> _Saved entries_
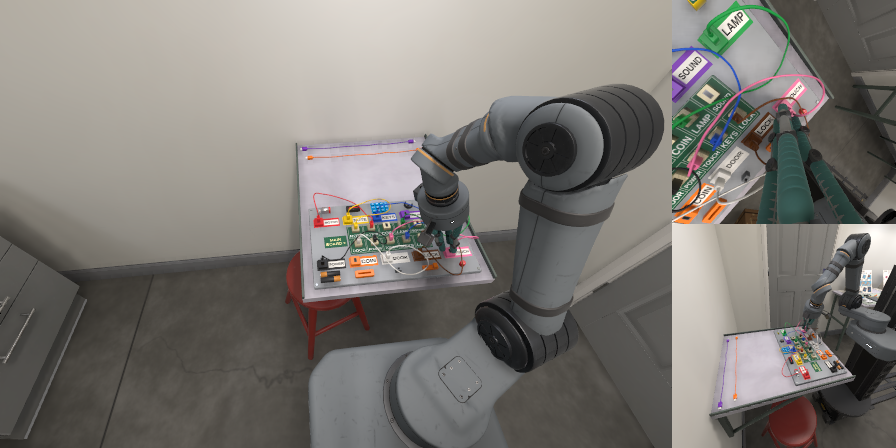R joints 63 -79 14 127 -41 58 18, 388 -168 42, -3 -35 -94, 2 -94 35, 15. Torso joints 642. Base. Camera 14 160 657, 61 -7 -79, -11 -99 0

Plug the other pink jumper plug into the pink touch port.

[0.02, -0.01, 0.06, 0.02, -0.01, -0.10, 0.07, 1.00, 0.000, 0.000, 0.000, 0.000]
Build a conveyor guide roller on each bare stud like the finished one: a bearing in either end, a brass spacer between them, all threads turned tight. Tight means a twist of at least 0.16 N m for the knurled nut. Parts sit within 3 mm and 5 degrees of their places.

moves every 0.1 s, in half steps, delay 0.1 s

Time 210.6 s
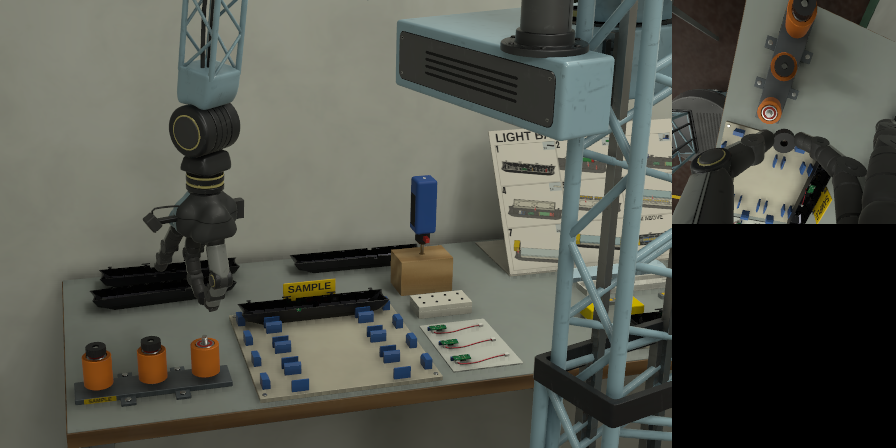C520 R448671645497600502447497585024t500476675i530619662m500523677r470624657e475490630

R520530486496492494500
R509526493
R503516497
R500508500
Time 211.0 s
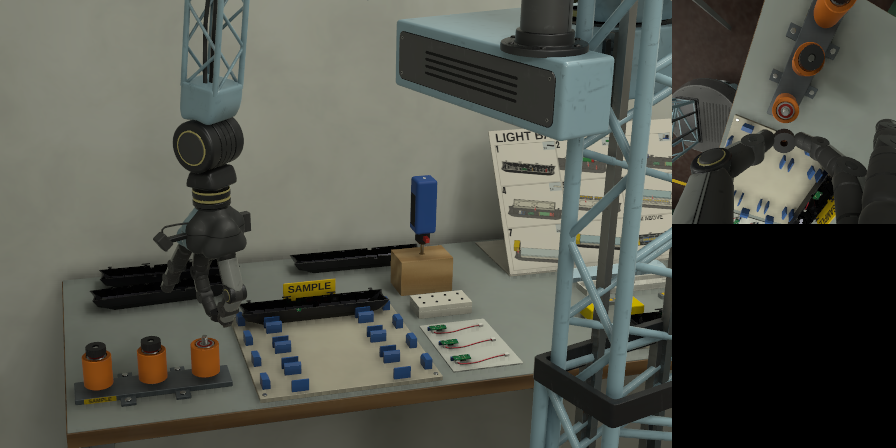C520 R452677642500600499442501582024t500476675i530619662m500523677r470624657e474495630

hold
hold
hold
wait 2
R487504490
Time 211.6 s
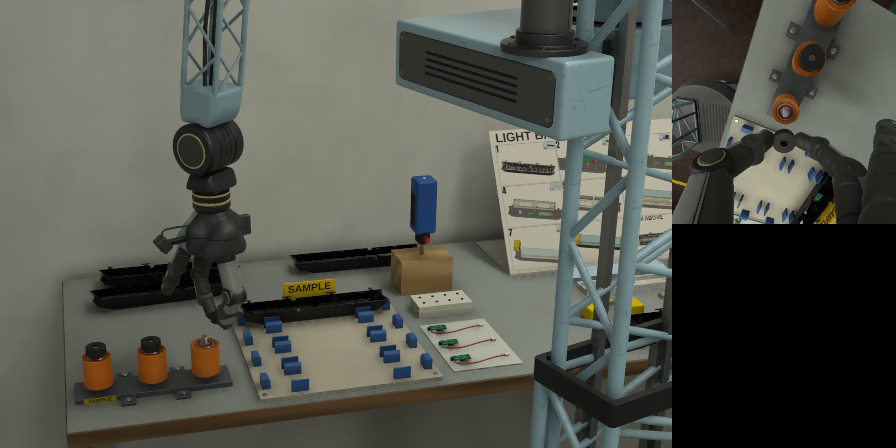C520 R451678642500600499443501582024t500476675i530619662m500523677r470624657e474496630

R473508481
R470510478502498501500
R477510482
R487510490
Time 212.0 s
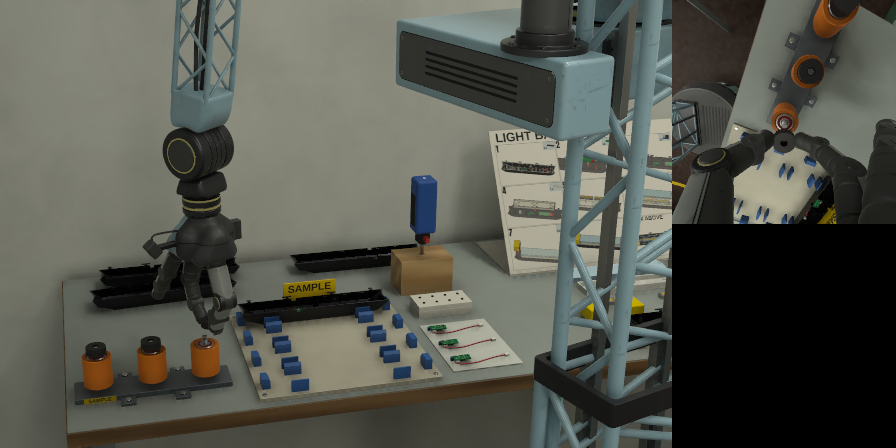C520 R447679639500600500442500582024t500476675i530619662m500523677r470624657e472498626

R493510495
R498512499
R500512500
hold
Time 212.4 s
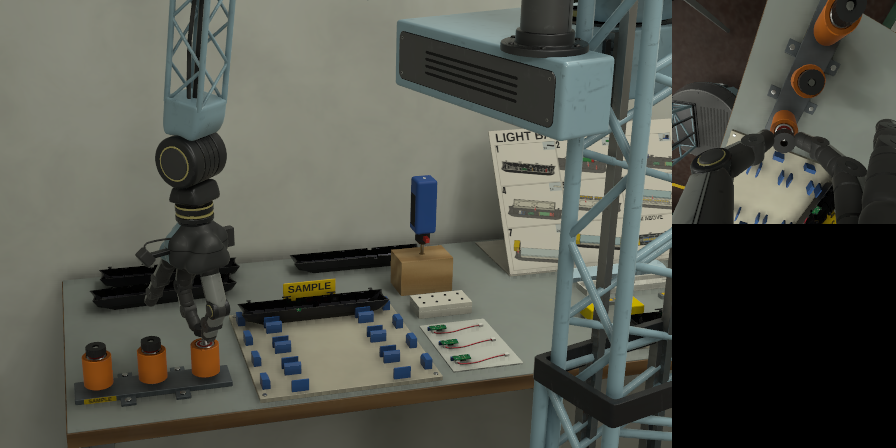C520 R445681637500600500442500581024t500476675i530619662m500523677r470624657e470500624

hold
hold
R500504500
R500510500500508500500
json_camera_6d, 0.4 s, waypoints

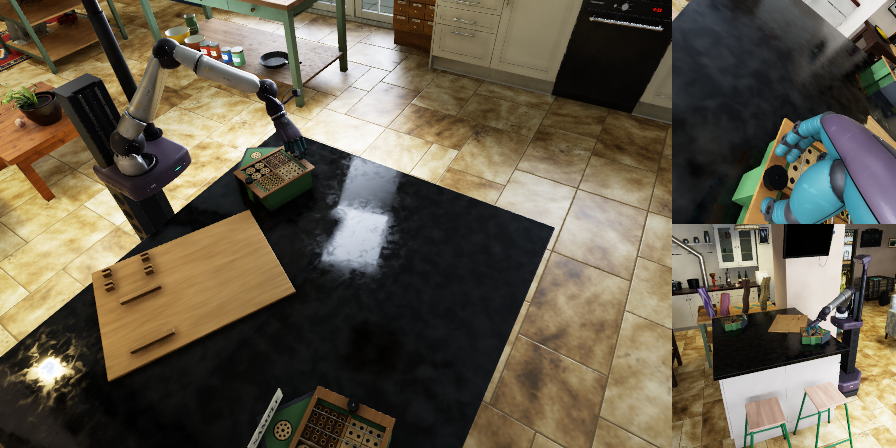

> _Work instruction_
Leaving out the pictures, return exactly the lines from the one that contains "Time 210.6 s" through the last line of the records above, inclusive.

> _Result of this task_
Time 210.6 s
C520 R448671645497600502447497585024t500476675i530619662m500523677r470624657e475490630

R520530486496492494500
R509526493
R503516497
R500508500
Time 211.0 s
C520 R452677642500600499442501582024t500476675i530619662m500523677r470624657e474495630

hold
hold
hold
wait 2
R487504490
Time 211.6 s
C520 R451678642500600499443501582024t500476675i530619662m500523677r470624657e474496630

R473508481
R470510478502498501500
R477510482
R487510490
Time 212.0 s
C520 R447679639500600500442500582024t500476675i530619662m500523677r470624657e472498626

R493510495
R498512499
R500512500
hold
Time 212.4 s
C520 R445681637500600500442500581024t500476675i530619662m500523677r470624657e470500624

hold
hold
R500504500
R500510500500508500500
json_camera_6d, 0.4 s, waypoints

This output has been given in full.